ルシア・ベルリンの作品は実生活をフィクションの言葉に変容させたものです。チリのクラスメートの女学生の嫌な感じ、子供時代に経験した洪水と火事の日の光、といったアルバムの写真には写らない記憶を小説にしてとどめてくれる。昔見た映画のワンシーン、漫画の1コマ、小説の1行、それが何だったのかはすっかり忘れてしまっているのだけど鮮やかに浮かぶシーンみたいな短編小説たち。また、描写だけでなく、フィクションとして編集を経た登場人物たちも魅力的。繰り返し出てくるアルコール依存症の親族や出て行った男たち。

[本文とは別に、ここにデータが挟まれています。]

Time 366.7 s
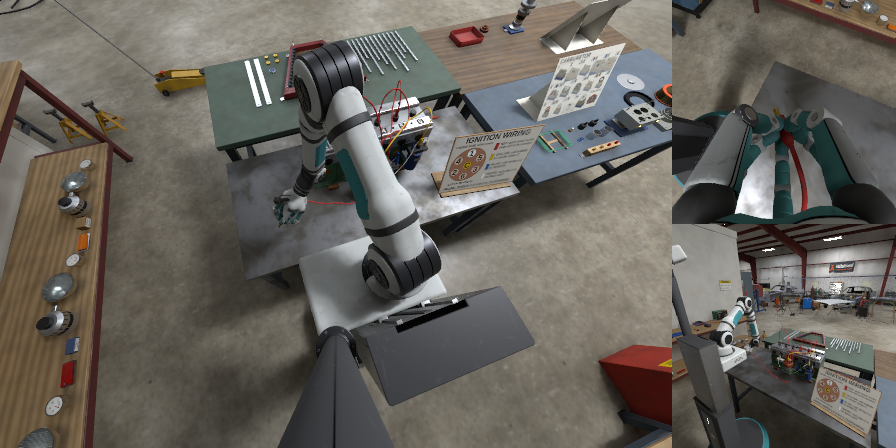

20世紀、価値観が大きく変わっていった中生活していた人の姿は遠い異国の話でありながら、読むこちらの身近な人たちが同じ時代の中を生きて変わってきたんだな、と実感させてくれるものでもあります。
1冊目の『掃除婦のための手引き書』をお読みになった方はもちろん、9月に文庫版が刊行された『すべての月、すべての年』とあわせて3冊ともぜひ手にとっていただきたい作家です。
あわせて読みたい本
ルシア・ベルリンと同世代の作家といえば、シルヴィア・プラス。ルシア・ベルリンより4歳年上の彼女は8歳で書いた詩が新聞に掲載され、天才詩人として活躍するも精神の安定を得ることがなく1963年に自ら命を絶った作家です。そんな彼女の自伝的とも言われる唯一の長編作品『ベル・ジャー』。冷戦下の西側、抑圧の気配の中でどうにか自分を保とうとする若い女性のきらめきは今も多くの人に影響を与えている伝説の書。日本では1974年と2004年そして2024年の今年!と数十年置きに新訳での刊行がされています。入手できるこのときにぜひご購入くださいませ。
おすすめの小学館文庫
小学館文庫の新しいアメリカの小説といえば5月に刊行されたこちら。映画「ボヘミアン・ラプソディ」や「ウィンストン・チャーチル」などの映画脚本を手がけ、オスカー候補にもなっている著者による21世紀のスリラー小説。巨大IT企業とCIAが開発した監視システムから逃げ切れるかの実証実験に参加する10人。賞金の300万ドルを手にするのは図書館司書の女?といったジェットコースタームービーもかくやといった内容。テクノロジーによる超監視社会はフィクションではありますが、それすら現実かもと思わされてしまうアメリカの今をぜひご堪能ください。
林 香公子(はやし・かくこ)
どちらかといえば読書家。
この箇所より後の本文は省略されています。